- Ditemi la verità, - diceva, - agli avvocati si deve confessar tutta la verità, poi le cose s’accomodano.

Per un momento zio Barabba ebbe la tentazione di dire che aveva ammazzato il Solitta; tanto gli parve più facile liberarsi confessando il preteso delitto che affermando la verità. Ma quando la faccia verdognola dell’avvocato non gli stava davanti, tornava a sperare nel trionfo della verità; eppoi, i compagni di carcere gli dicevano che i giurati erano uomini probi, con cuore umano e non con cuore di pietra come i magistrati.

Venne il giorno del dibattimento: zio Chircu si svegliò quasi allegro, avendo sognato di esser nel bosco a tagliar legna, vicino ad un fiume: un uccello palustre, nero, con lunghe e grandi zampe verdi come giunco, modulava uno strano canto su un ramo di salice selvatico.

Fra i testimoni comparve l’amico delle legna, ed altri deposero che l’imputato era un uomo selvaggio, cupo, insocievole.

Il pubblico ministero lo dipinse come «una fiera dei boschi, che aveva lungamente meditato il delitto, aspettando la vittima al varco, come belva appostata in attesa della sua preda». Proprio così.

Zio Barabba guardava spaventato quel signore dagli occhiali brillanti, al quale non aveva mai fatto alcun male, e ne provava uno strano terrore.

Per confortarsi volgeva lo sguardo ai giurati, uomini dei villaggi, pacifici, grassi, d’aspetto umano, e sperava. Parlò l’avvocato. Era più verde che mai: se aveva qualche slancio, questo consisteva in uno stridere di denti di pessimo effetto.

Basta; il povero uomo fu condannato ai lavori forzati a vita. Egli pianse amaramente; guardò ancora una volta i giurati, quegli uomini grassi, pacifici, d’aspetto buono; ricordò il suo sogno, la sua fiducia cieca nel trionfo della verità, e si disse che tutte le cose che sembrano belle erano false.

Per confortarlo, l’avvocato gli disse che avrebbero tosto ricorso in Cassazione; ma egli non aveva più fiducia, non credeva, non sperava più. Il cuore gli si restrinse, gli si fece secco e amaro come una susina selvatica: non pregò, non pianse più.

E lo portarono lontano, lontano, in una salina; gli rasero i capelli, la barba, i baffi; lo vestirono di rosso e gli saldarono una catena al piede. Nei primi tempi egli visse disperatamente: la vista del mare immenso, a lui avvezzo ai boschi umidi e chiusi, accresceva il senso d’una disperata nostalgia.
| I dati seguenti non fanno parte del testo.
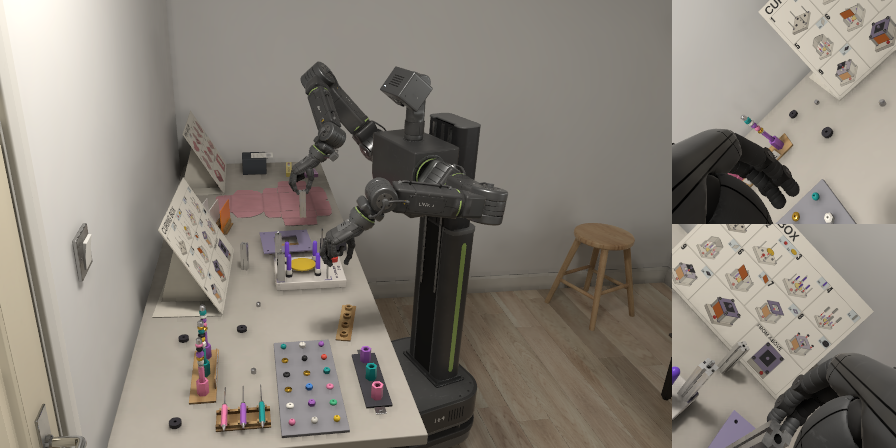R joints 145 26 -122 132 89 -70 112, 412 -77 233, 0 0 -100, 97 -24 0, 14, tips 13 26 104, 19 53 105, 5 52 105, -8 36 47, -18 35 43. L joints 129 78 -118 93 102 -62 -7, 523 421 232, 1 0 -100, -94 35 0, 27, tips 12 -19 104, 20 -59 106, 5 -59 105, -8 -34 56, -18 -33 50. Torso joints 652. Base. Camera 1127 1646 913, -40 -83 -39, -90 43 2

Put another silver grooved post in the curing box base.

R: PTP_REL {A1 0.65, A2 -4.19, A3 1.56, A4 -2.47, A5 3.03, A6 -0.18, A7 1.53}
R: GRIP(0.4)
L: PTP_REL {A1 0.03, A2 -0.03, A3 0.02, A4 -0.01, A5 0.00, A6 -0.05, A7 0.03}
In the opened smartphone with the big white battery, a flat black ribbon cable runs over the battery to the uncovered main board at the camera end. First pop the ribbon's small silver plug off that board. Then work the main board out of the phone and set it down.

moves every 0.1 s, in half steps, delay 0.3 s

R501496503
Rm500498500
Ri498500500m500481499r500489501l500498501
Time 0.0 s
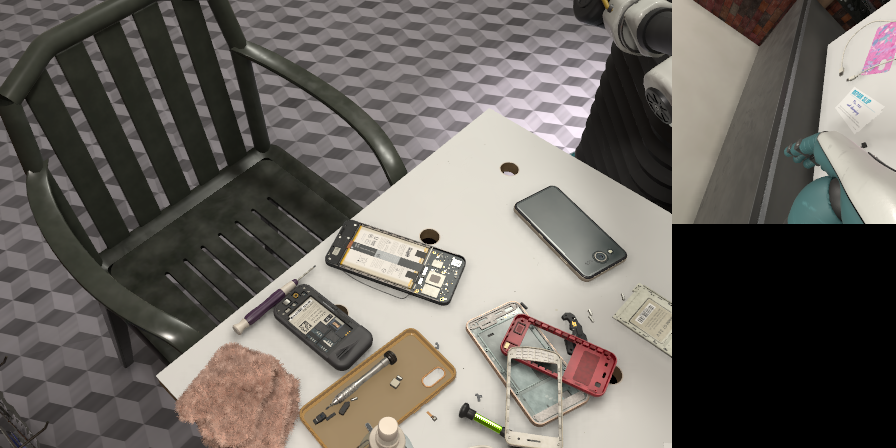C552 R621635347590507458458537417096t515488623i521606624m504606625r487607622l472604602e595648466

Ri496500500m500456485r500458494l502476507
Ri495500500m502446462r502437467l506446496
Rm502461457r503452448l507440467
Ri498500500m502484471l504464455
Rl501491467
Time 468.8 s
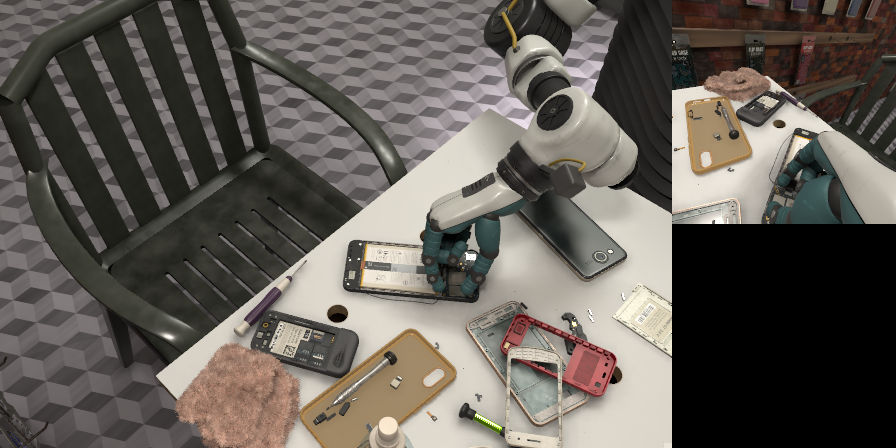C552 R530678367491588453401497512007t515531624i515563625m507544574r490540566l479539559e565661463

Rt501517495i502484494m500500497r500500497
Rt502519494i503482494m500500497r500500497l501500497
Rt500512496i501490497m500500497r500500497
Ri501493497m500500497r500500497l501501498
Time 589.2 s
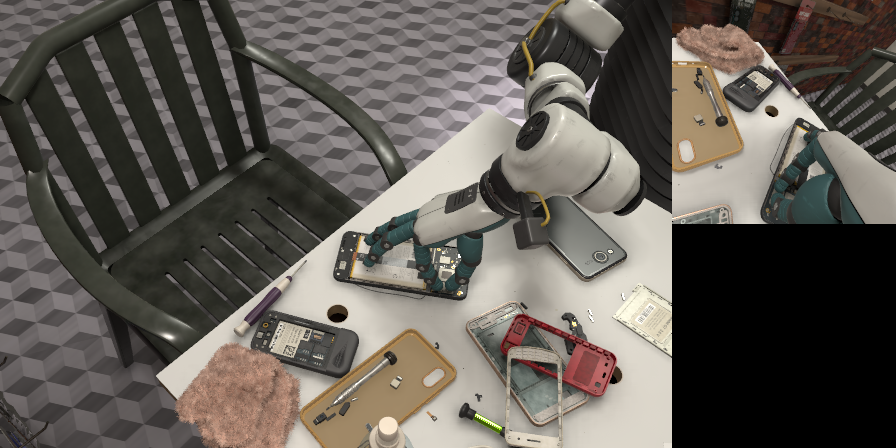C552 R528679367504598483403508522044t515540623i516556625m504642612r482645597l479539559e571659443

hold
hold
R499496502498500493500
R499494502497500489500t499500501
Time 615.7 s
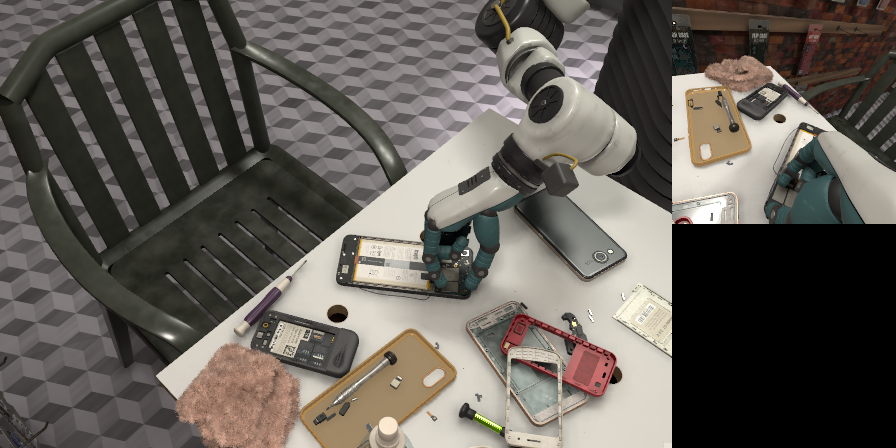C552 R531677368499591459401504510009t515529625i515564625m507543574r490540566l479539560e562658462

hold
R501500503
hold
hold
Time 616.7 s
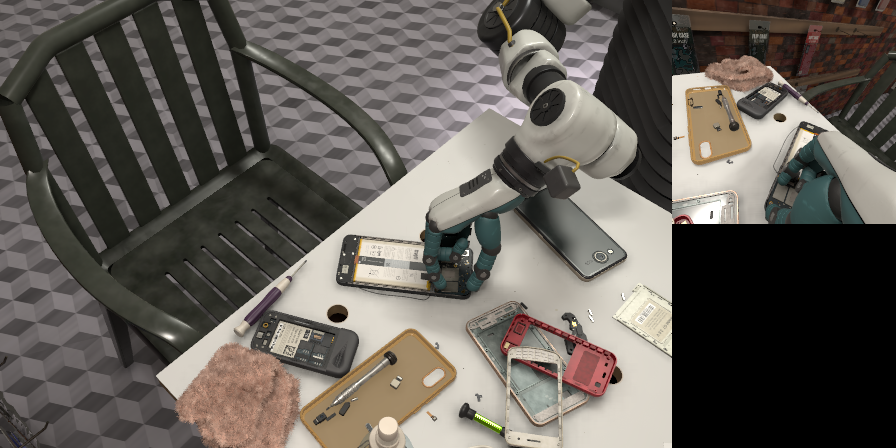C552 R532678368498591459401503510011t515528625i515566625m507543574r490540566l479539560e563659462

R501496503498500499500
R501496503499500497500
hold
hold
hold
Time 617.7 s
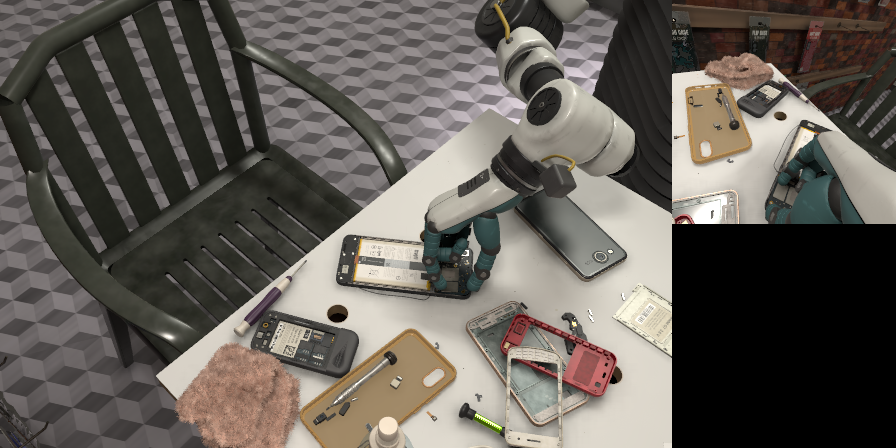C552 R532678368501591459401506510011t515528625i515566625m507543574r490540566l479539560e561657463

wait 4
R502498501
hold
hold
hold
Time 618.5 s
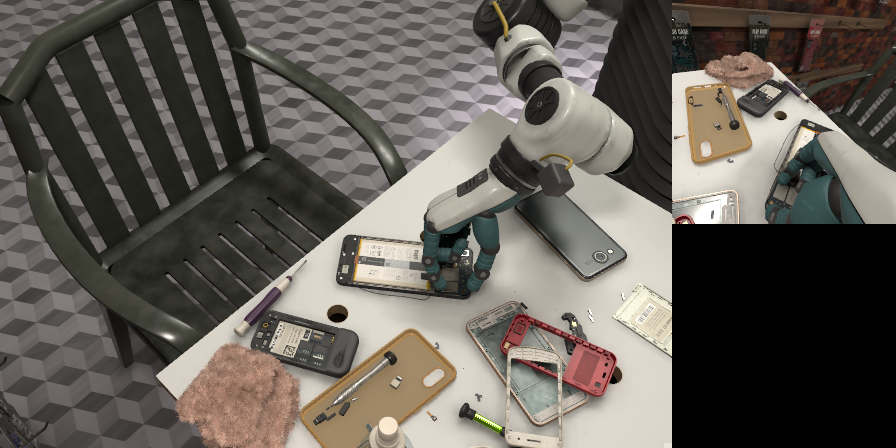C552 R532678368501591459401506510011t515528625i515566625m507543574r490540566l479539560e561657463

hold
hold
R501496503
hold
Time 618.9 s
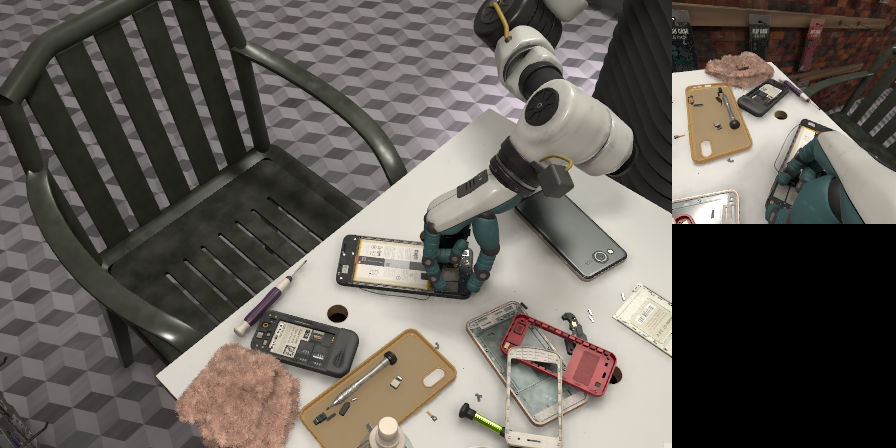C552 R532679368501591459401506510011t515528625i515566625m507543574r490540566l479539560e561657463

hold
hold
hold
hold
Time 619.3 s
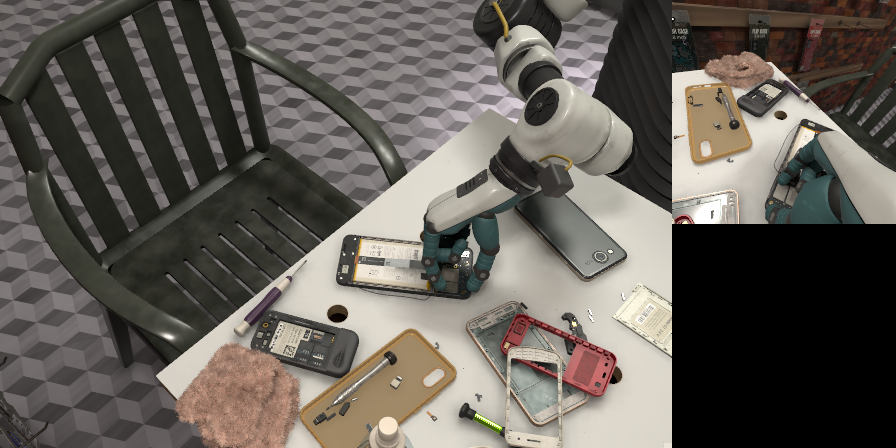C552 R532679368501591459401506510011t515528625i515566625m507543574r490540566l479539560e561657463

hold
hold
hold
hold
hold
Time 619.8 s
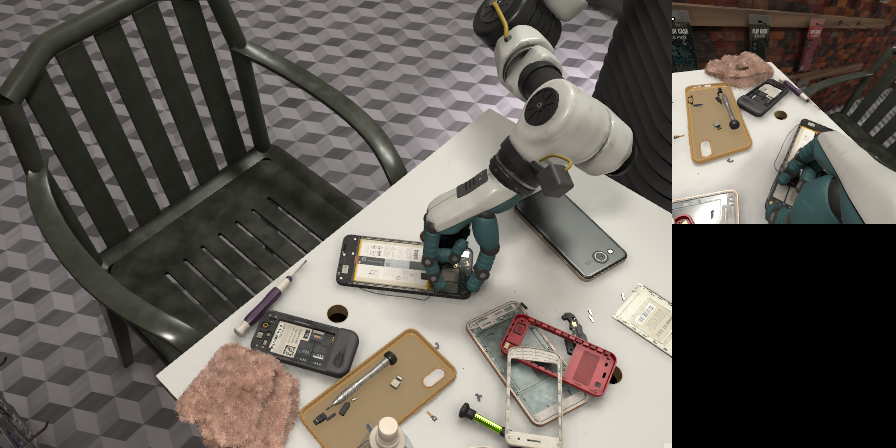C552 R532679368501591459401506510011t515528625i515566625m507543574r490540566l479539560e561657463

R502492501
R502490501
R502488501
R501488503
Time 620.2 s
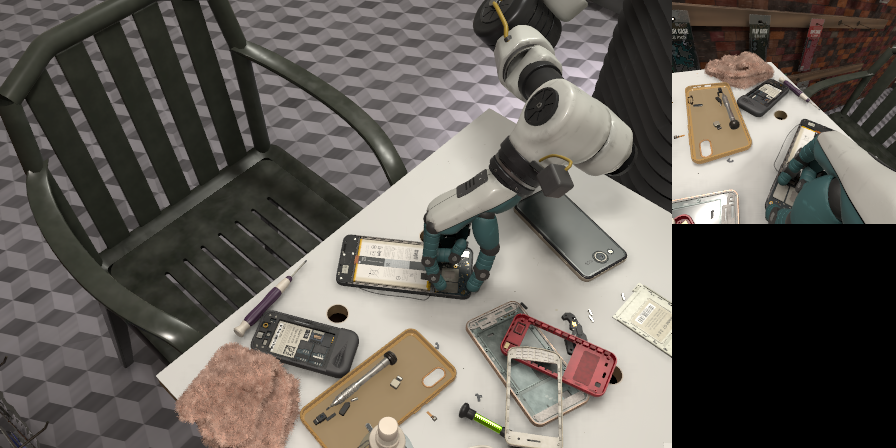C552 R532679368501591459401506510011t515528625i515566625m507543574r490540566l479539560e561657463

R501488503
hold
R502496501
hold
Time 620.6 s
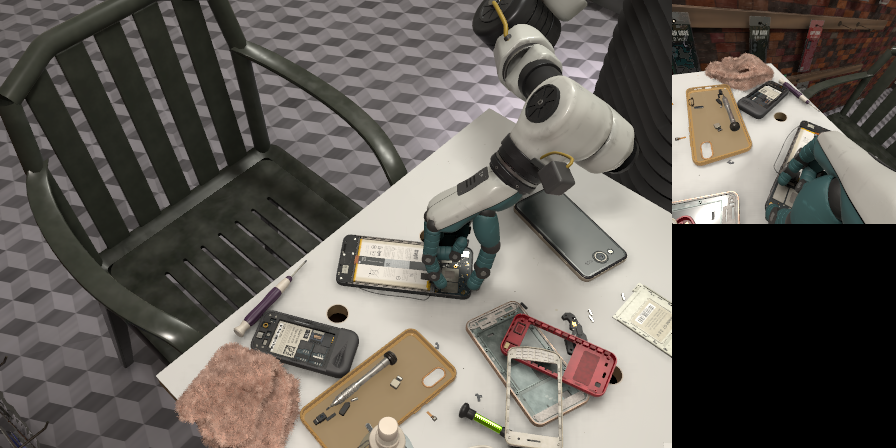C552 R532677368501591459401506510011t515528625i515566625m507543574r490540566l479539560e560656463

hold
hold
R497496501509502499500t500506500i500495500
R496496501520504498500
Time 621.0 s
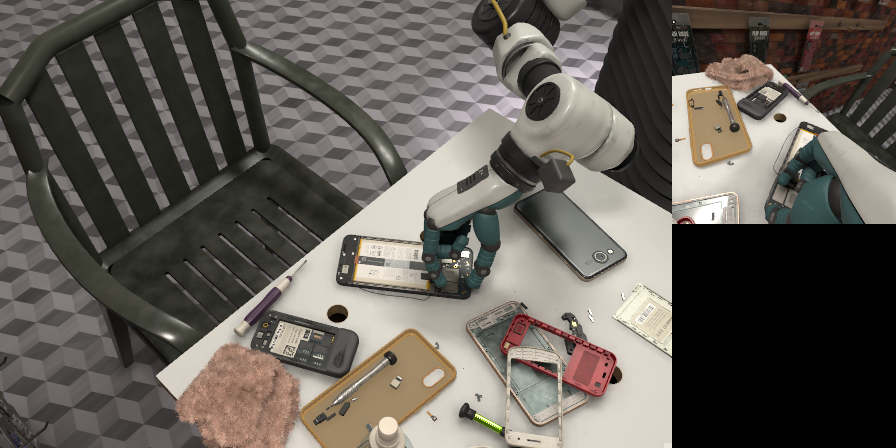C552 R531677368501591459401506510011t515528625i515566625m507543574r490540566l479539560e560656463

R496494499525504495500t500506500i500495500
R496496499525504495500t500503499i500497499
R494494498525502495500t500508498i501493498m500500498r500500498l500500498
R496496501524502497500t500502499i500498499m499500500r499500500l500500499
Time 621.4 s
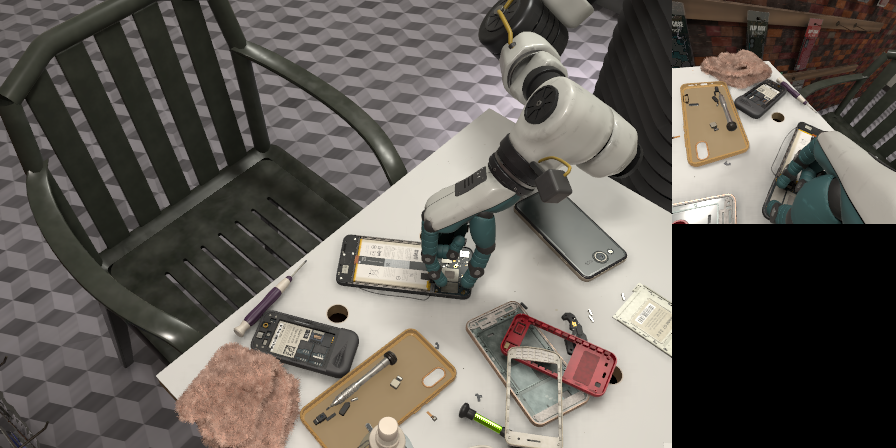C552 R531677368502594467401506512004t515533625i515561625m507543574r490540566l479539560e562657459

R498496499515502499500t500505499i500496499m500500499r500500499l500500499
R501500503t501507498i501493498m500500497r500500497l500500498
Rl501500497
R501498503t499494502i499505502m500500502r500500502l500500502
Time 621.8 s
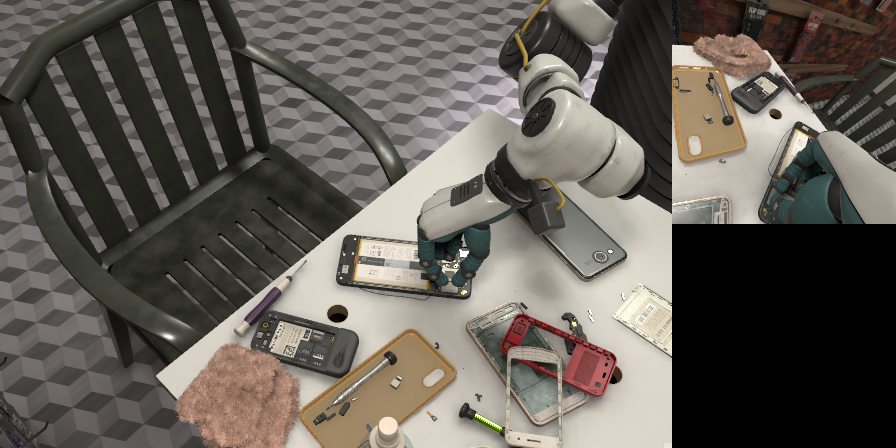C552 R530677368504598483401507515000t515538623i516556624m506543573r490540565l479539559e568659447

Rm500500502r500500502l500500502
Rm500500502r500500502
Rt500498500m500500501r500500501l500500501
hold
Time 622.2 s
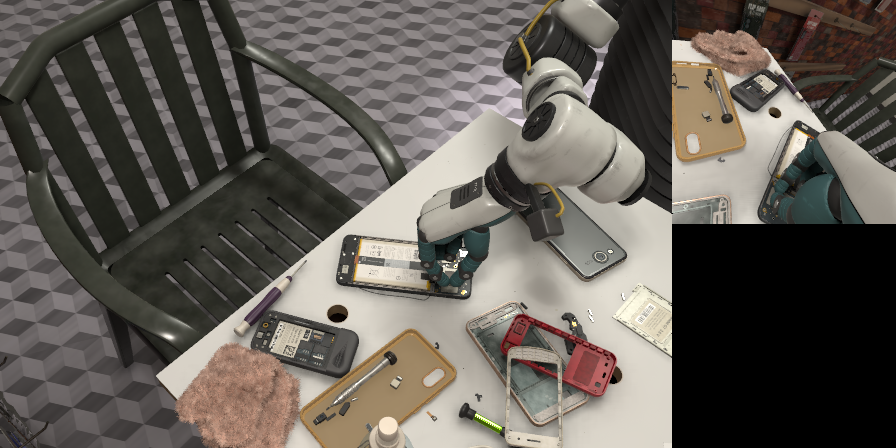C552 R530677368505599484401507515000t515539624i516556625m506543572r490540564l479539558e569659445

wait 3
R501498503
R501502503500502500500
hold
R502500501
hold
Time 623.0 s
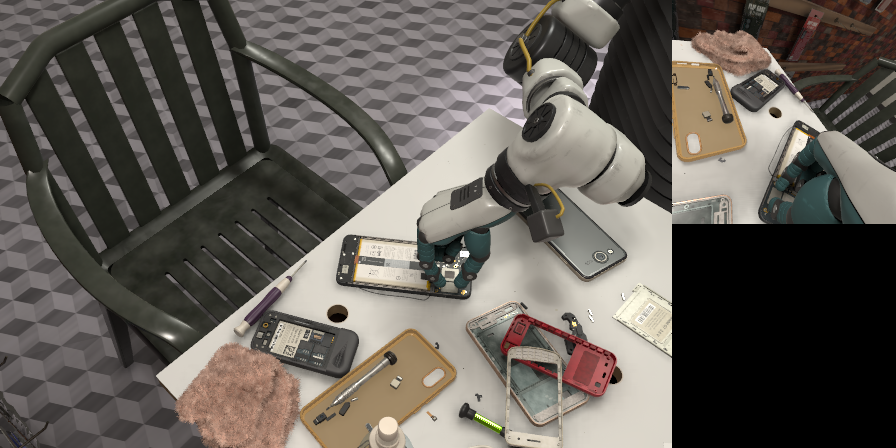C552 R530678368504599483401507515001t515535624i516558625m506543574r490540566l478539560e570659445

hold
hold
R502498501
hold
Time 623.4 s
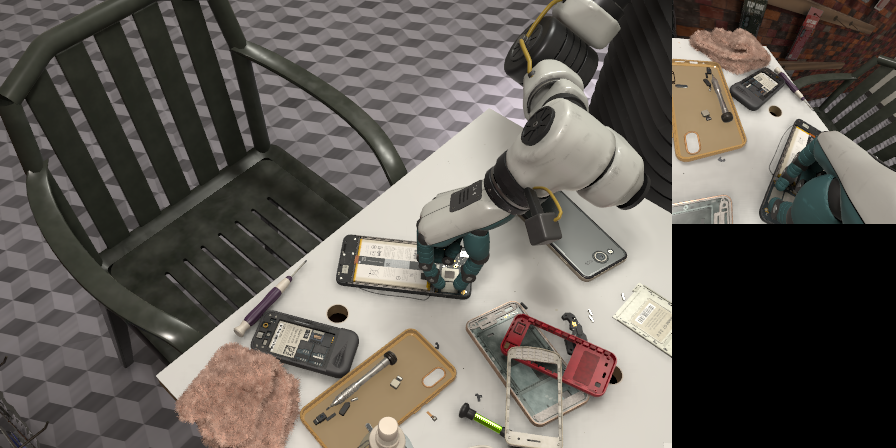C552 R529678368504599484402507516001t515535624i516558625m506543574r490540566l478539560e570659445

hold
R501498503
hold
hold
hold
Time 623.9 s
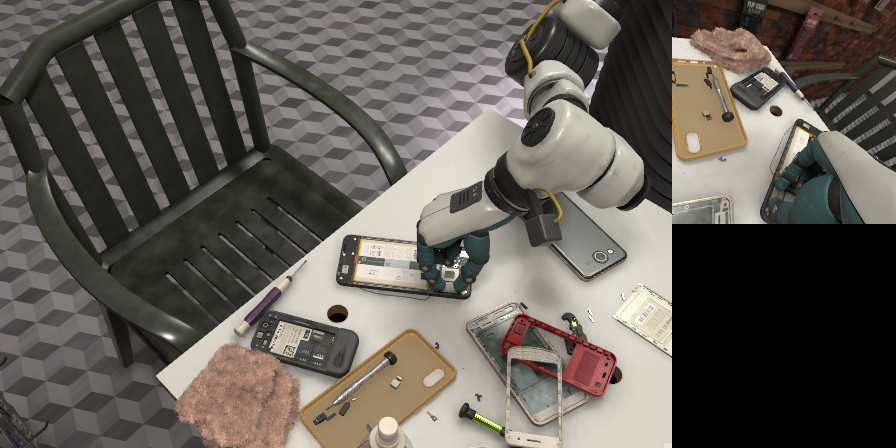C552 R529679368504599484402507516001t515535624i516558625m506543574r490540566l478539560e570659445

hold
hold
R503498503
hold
Ma col passare degli anni si avvezzò a tutto, si rassegnò, e le sue memorie si confusero: talvolta anzi, pensando che al paese la sua vecchiaia sarebbe trascorsa nella più nera miseria, si confortava sapendola ora al sicuro.

Però era diventato cattivo; aveva perduto l’innocenza serbata fino al giorno della sua condanna; imprecava, e se c’era occasione rubava e s’ubbriacava come il più vile dei galeotti. A Dio non pensava più; o se ci pensava era con ira, come ad una cosa mostruosa che aveva permesso si compiesse su una sua creatura la più infame delle ingiustizie.

Fra i compagni di sventura, zio Barabba strinse amicizia con un altro sardo, un vecchietto che gli arrivava appena alla cintura, con un piccolo volto grasso e rosso nel quale erano affondati due occhietti d’un vivissimo azzurro.

Era nativo d’un paese vicino a quello di zio Chircu; si chiamava zio Pretu (Pietro).

Era un ometto allegro, spregiudicato e bugiardo: però dopo aver fatto credere ai suoi compagni le cose più meravigliose, rideva sguaiatamente, dicendo che le sue storie erano tutte panzane. Quando zio Chircu giunse all’ergastolo, zio Pretu non veniva già più creduto in nulla. Se però diceva qualche verità, il suo 14

accento era tale che s’imponeva: ma questa verità zio Pretu la diceva raramente, e con pochissimi. Con poche parole, e con quel raro accento veritiero, raccontò la sua storia a zio Chircu, dopo che se ne ebbe acquistata tutta la confidenza.

- Senti. Io sono di tal paese. Stavo bene, sai, avevo vacche, alveari, terre seminate di frumento e di fave. Ma volevo star meglio.